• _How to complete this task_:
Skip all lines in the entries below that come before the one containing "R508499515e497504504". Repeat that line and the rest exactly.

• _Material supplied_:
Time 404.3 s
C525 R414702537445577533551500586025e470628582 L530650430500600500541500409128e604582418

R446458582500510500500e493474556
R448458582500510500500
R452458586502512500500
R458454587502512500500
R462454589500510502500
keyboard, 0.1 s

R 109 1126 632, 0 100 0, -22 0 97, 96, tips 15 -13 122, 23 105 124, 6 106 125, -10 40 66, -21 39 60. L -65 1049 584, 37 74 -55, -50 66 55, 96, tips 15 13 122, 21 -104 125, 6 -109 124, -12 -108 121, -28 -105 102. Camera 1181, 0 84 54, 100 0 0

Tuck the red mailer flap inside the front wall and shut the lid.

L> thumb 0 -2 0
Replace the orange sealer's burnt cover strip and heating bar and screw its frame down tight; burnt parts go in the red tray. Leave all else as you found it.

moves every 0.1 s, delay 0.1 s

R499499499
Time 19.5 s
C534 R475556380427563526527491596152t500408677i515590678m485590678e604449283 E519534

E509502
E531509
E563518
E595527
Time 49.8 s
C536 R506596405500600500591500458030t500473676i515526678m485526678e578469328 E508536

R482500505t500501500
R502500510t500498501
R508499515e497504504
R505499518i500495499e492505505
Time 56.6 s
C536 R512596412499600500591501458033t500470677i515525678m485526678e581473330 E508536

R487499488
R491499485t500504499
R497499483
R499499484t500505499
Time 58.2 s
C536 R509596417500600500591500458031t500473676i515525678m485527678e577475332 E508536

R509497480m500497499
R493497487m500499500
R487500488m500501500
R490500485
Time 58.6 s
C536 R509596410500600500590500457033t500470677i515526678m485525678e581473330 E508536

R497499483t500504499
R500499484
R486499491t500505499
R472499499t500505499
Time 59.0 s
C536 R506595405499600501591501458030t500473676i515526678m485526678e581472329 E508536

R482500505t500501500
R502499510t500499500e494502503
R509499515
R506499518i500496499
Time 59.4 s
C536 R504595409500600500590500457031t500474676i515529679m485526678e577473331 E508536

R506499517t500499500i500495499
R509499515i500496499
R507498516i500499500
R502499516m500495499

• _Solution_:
R508499515e497504504
R505499518i500495499e492505505
Time 56.6 s
C536 R512596412499600500591501458033t500470677i515525678m485526678e581473330 E508536

R487499488
R491499485t500504499
R497499483
R499499484t500505499
Time 58.2 s
C536 R509596417500600500591500458031t500473676i515525678m485527678e577475332 E508536

R509497480m500497499
R493497487m500499500
R487500488m500501500
R490500485
Time 58.6 s
C536 R509596410500600500590500457033t500470677i515526678m485525678e581473330 E508536

R497499483t500504499
R500499484
R486499491t500505499
R472499499t500505499
Time 59.0 s
C536 R506595405499600501591501458030t500473676i515526678m485526678e581472329 E508536

R482500505t500501500
R502499510t500499500e494502503
R509499515
R506499518i500496499
Time 59.4 s
C536 R504595409500600500590500457031t500474676i515529679m485526678e577473331 E508536

R506499517t500499500i500495499
R509499515i500496499
R507498516i500499500
R502499516m500495499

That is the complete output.